Por supuesto, existían buenas razones para que las compañías que tenían problemas con los trainitas lucharan con uñas y dientes por mantener sus sucios secretos alejados del público. El gobierno no puede salir siempre fiador de las empresas gigantes con problemas por mala gestión, ni siquiera aunque sean sus propios defensores, gente que despotricaba contra las «injerencias de las Naciones Unidas» y el «socialismo reptante», y que aullaban a plena voz pidiendo ayuda federal cuando se veían en apuros. En vistas a su próxima serie de artículos, había compilado una lista de compañías que eran propiedad del Estado en todo menos en el nombre y que entrarían en bancarrota de la noche a la mañana si el gobierno retiraba alguna vez sus subsidios. Hasta ahora incluía una compañía de productos químicos atrapada por la prohibición de insecticidas «fuertes»; una compañía petrolífera arruinada por la revulsión pública contra los defoliantes; una compañía farmacéutica que se había convertido prácticamente en una subsidiaria de Maya Pura, los productores mejicanos de enorme éxito de los remedios y cosméticos a base de plantas (¡ser comprada por los morenos! ¡Oh, qué vergüenza!); seis importantes fabricantes de ordenadores que habían saturado el mercado con sus costosos productos; e, inevitablemente, varias compañías aéreas.
Y cada día, senadores y congresistas que en público se mostraban inclinados a enrojecer ante la mera mención de control estatal luchaban y se esforzaban entre bastidores para conseguir para sus respectivos Estados los mejores contratos financiados por el gobierno que pudieran arrancar, o suplicaban esgrimiendo que si tal y tal firma que había ido por los suelos por culpa de la incompetencia de sus directores no era ayudada, el índice de desempleo crecería otro punto.

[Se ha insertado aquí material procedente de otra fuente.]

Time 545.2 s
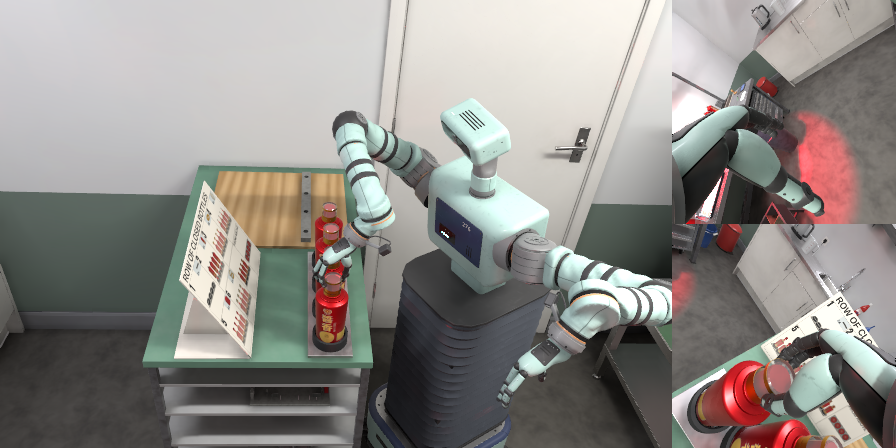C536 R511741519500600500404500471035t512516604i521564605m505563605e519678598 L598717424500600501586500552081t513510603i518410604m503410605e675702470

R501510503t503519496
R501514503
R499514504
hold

Era como si todo el país se hubiera convertido en una sucursal del Tesoro Público, con doscientos millones de personas peleándose por sus fondos. Ya nadie exhibía la ropa sucia de los demás… ¡eran más bien como termitas, cada una de ellas comiéndose los excrementos de sus predecesores!
Por encima de todo ello, sin embargo, en un cierto sentido al menos, el punto más crucial de todos no era lo que había ocurrido sino lo que la gente temía que pudiera ocurrir. Consideremos el calamitoso descenso en los usuarios del avión, que bajó un 60 por ciento en diez años. Consideremos a ese hombre, Gerry Thorne de Auxilio Mundial, que había arruinado el turismo de Maine hasta Trinidad simplemente dando a la publicidad la muerte de su esposa.